It looks like an good book to read and I hope to find it at Powell's.



LINK: https://www.theguardian.com/books/20...ment-110011379
I finished GNOMON last night. It was loooooooong and a little confusing and got a little slow toward the end but i enjoyed it. I have read at least one of his other novels that i liked better, though

Now i am reading FORGED IN CRISIS (Nancy Koehn) for book club and FADING DUSK (Melissa Giorgio) for fun.

FORGED IN CRISIS:
This “engaging, unusually rewarding book…[which] will foster a new appreciation for effective leadership and prompt many readers to lament the lack of it in the world today” (Kirkus Reviews, starred review), by celebrated Harvard Business School historian Nancy Koehn, examines five masters of crisis: explorer Ernest Shackleton; Abraham Lincoln; abolitionist Frederick Douglass; Nazi-resisting clergyman Dietrich Bonhoeffer; and environmental crusader Rachel Carson.
FADING DUSK
In the gritty city of Dusk, seventeen-year-old Irina makes her living as the street magician Bantheir’s assistant. The job isn’t glamorous, but she loves the crowds, the shows, and most of all, the illusion of magic. But Irina’s world is shattered the night she is arrested and charged as Bantheir’s accomplice to murder—murder by magic.

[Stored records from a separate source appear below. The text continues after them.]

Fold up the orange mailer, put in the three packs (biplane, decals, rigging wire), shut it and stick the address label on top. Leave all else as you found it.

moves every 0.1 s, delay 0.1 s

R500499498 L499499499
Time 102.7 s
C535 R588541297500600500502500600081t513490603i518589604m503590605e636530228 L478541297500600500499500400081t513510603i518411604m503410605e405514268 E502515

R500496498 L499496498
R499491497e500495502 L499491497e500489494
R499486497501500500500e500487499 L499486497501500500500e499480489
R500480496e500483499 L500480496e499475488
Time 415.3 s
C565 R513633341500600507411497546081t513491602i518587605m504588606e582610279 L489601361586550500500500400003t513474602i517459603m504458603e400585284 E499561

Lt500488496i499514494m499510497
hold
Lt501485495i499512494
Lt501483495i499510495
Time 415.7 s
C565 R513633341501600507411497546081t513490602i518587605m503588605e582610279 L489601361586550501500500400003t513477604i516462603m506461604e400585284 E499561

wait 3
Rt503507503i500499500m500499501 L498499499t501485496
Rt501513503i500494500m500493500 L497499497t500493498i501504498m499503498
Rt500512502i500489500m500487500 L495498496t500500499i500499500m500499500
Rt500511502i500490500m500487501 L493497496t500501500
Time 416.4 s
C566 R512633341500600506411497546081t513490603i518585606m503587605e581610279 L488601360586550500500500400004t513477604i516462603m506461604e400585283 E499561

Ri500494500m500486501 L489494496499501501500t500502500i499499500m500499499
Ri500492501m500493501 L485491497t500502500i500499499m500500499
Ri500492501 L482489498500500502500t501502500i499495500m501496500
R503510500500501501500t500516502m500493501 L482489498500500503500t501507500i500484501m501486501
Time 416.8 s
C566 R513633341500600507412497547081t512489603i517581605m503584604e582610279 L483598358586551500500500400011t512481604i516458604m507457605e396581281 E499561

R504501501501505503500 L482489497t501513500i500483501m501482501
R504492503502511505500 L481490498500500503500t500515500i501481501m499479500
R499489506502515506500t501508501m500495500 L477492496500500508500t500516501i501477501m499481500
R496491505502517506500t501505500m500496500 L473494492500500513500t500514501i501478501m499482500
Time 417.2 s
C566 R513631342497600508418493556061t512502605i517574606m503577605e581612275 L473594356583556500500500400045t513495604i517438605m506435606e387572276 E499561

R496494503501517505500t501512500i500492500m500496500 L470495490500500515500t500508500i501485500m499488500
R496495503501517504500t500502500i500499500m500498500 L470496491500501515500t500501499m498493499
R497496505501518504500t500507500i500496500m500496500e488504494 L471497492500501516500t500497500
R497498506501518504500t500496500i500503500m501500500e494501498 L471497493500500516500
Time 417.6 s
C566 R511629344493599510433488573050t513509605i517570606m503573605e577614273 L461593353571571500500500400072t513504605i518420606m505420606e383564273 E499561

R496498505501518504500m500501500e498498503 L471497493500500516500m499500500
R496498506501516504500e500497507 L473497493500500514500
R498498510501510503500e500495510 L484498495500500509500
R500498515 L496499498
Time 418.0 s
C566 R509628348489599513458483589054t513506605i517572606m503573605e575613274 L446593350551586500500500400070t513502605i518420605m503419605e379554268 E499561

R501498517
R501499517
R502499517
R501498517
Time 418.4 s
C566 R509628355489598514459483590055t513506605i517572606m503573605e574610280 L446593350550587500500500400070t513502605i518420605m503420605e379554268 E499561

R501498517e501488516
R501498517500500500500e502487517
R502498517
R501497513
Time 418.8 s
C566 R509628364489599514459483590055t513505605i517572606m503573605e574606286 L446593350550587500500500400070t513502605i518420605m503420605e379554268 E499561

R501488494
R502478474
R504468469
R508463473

Real magic, the kind that’s been forbidden since the old wars.

Irina finds the idea of flashy showman Bantheir using actual magic to kill someone laughable, but she’s the only one who sees how ridiculous the claim is. But how can she convince everyone Bantheir is innocent when they’ve already made up their minds?

i am reading that second one because the author is a friend of a friend. I like to support indies and that friend has good taste so i bought it.